The problem I had seemed to be that the via-rhine module would yank along kernel sound, and I couldn't remove the modules (with rmmod/modprobe) without removing the via-rhine module, which would have removed my ethernet support. I had to manually remove the modules, and then edit my /etc/modules to put the alsa modules for my integrated card above the load for via-rhine. On reboot, everything worked like a charm. There were some errors in the logfile, as it still tried to load the competing modules, but those were a small price to pay for having things work.

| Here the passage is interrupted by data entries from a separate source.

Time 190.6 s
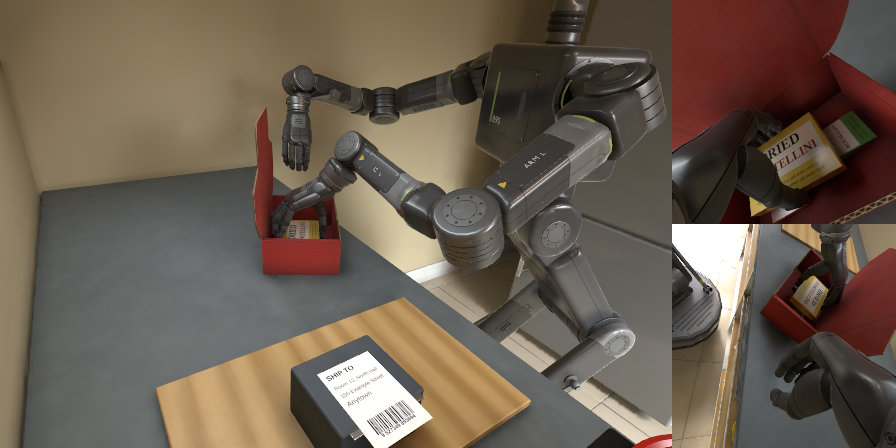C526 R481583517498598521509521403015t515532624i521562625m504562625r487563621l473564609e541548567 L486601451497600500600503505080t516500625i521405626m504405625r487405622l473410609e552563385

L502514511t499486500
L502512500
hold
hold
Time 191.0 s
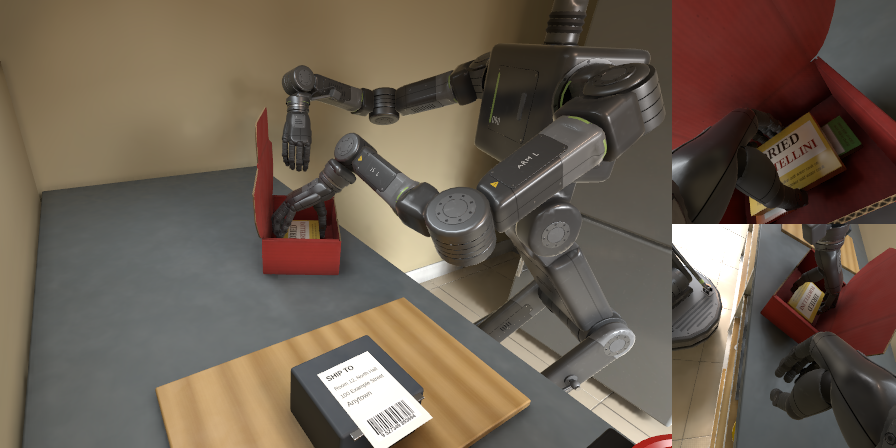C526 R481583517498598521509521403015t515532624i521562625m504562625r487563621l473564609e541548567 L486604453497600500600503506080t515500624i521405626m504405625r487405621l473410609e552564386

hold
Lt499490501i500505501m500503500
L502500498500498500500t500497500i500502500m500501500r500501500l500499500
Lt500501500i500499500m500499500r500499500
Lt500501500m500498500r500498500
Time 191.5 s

Key points, summarized from Alsa and elsewhere to avoid others having to search everywhere - Remove your alsa directory from /usr/src/modules, and download a fresh tar, if you're having problems. Make sure to do a make mrproper of your kernel source, but save off your .config first, and copy it back before compiling. If you've appended a version number to your kernel, make sure to check the makefile generated by Alsa's configure - mine only got the first append, not the second one. Make sure that you're compiling while running the kernel that you intend to use - so, first compile and install the kernel without ALSA, then add ALSA. Finally, make sure that no other, non-ALSA sound drivers are currently running or installed.